And every time that we manage to successfully build up those people, companies have been very grateful and happy to have those people around. Another role that I would still mention is actually that of the data scientist. It might already be affected before introducing something like data mesh. But let's say depending on the maturity of your company, there are still a lot of companies where data scientists work in an isolated matter or way in their little labs or pockets or so, and they're not integrated in general engineering practices, such as continuous delivery, checking all your work into version control, versioning your models, your data, et cetera. And I think data mesh is actually not really talking about this much, but in fully functional data mesh, there is no way around integrating data scientists with all the other engineering and product roles. And depending on the company, this can be quite a big shift for the data science role. 

Maarten

That makes sense. And I'd love to double click on the data product manager role a little bit. So if you already mentioned that it's, in most cases, not there yet. My assumption would be of course, in companies that deliver software products, you'll have more product managers, so you might have an easier time to find them. But if you're not a software company, you might have a harder time. Ideally it's somebody that has one of both skill sets, so either product management or in data, and I guess it could be a variety of backgrounds or roles in data. Would there be any other thoughts or recommendations, maybe even a high level job description, just to help our listeners more think about or visualize what that role would actually look like in a day-to-day, how they can look for or find these people within their organization? Any pointers there that come to mind?

Arif

Yeah, that is a tough one. So from my experience, I would probably start to look for people who have a passion for product development, or basically people who work. So I would probably first look for people who don't mind talking to stakeholders, understanding the needs of customers and consumers, because this is what you need to have a passion for, that you try to understand what the needs, what the desires of other people, usually within the company are. And then I think you can ideally look whether among those people, there are some that are also interested in data, and if not, you can try to upskill them on that side. Of course, it can also work the other way around, but I think it's really important that you find people who like to work with people, and are not only enthusiastic about data and data technology and analytics results, et cetera.

Maarten

Max, anything you want to add there?

Max

Well, I can also speak a bit from my experience here, in the sense of, on the one hand side, we were lucky enough to some extent, to be already more on the side that you mentioned before, that we had already been a pretty product-driven company at that time. So even a lot of the, let's say software engineering teams that were providing a lot of the data, they already had product support for the parts of the services that they were providing. And from that angle, of course, it makes it easier to take somebody that already has the product thinking, already has a network internally of stakeholders that they are regularly communicating with to up skill them on the data side and have this they're using to actually introduce them to, then as a reset to have it the other way around where you have some people that might be passionate about data, but they are more focused on technology and diving into the details and really being interested in the analytics of the specific facts that they're actually looking at.

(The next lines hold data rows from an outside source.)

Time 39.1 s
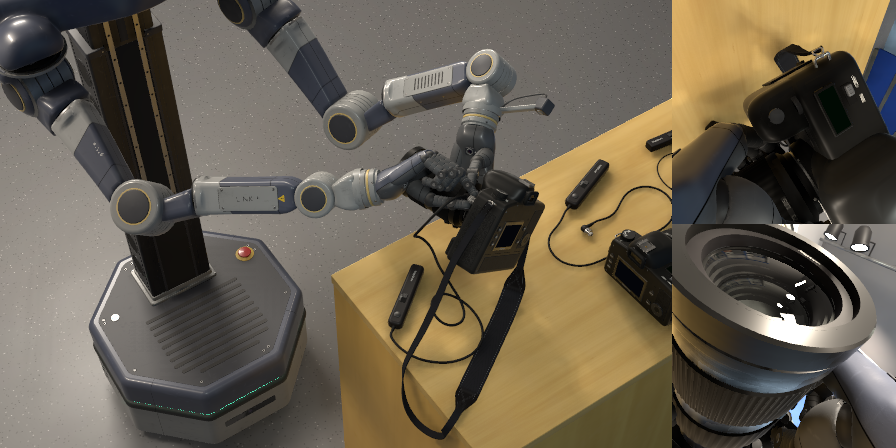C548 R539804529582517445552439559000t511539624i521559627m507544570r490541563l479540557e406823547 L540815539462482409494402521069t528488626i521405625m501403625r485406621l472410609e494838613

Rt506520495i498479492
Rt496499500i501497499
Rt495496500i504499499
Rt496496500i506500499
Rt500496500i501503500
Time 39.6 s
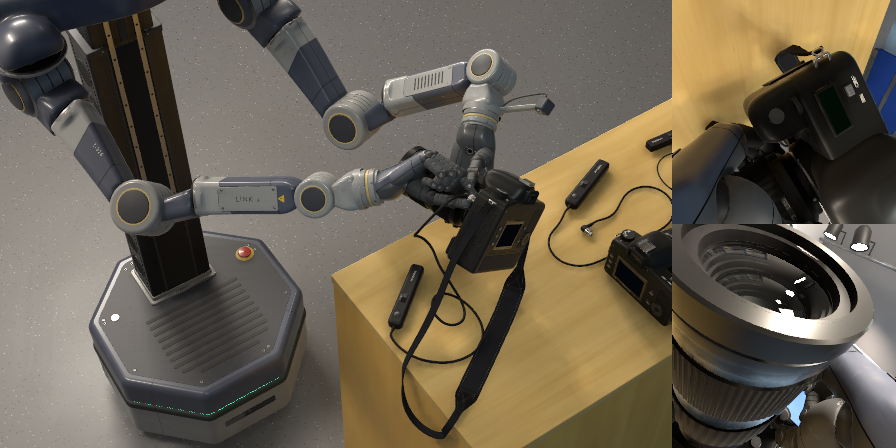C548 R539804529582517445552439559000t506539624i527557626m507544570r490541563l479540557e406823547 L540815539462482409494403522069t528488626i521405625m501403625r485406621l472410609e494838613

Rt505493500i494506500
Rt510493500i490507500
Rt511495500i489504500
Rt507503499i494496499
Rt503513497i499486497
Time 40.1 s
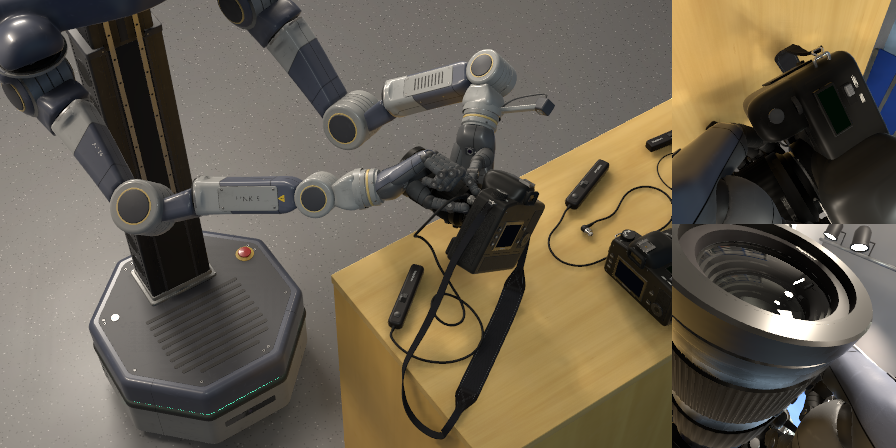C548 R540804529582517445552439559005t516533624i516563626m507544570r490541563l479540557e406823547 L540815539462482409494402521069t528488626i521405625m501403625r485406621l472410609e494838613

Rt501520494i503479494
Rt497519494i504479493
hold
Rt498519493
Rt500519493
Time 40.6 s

From that angle, I think we've always been on the more lucky side, let's say to start that journey. Of course, we are growing as well. There's new teams that are being built up and there's, again, also people that we need to bring in from the side or that we need to newly introduce to these roles. And I have seen people as well that were coming from a data engineering space or from a data analytics space that started to move into product as well. And again, one of the biggest traits that Arif also highlighted, those were usually the people that were very interested in working with people and communicating all the time, and understanding and trying to dig deep into what their stakeholders actually need. So from that angle, the experiences are really matching here from my side as well.

Maarten

That makes tons of sense.

Nice. So what will the topic of the second book be about, then?

Max

I think we have to admit, this is not the fully sized book that you would expect on a topic like this. On the one hand side, of course, we've written it rather early throughout the development of the data mesh topic in general, but that also makes it a great intro point. I think it has now reached a size in the format where you can easily run through that in a day and get a very good grasp on what the topic is about, and what are some of the key points that you need to start thinking about when it comes to reflecting this on your organization? Now, the interesting part is, of course, we are curious to dive deeper into that. Since  we wrote the book, there's still plenty of practical examples and practical experience that we are collecting each and every day when applying those things in practice.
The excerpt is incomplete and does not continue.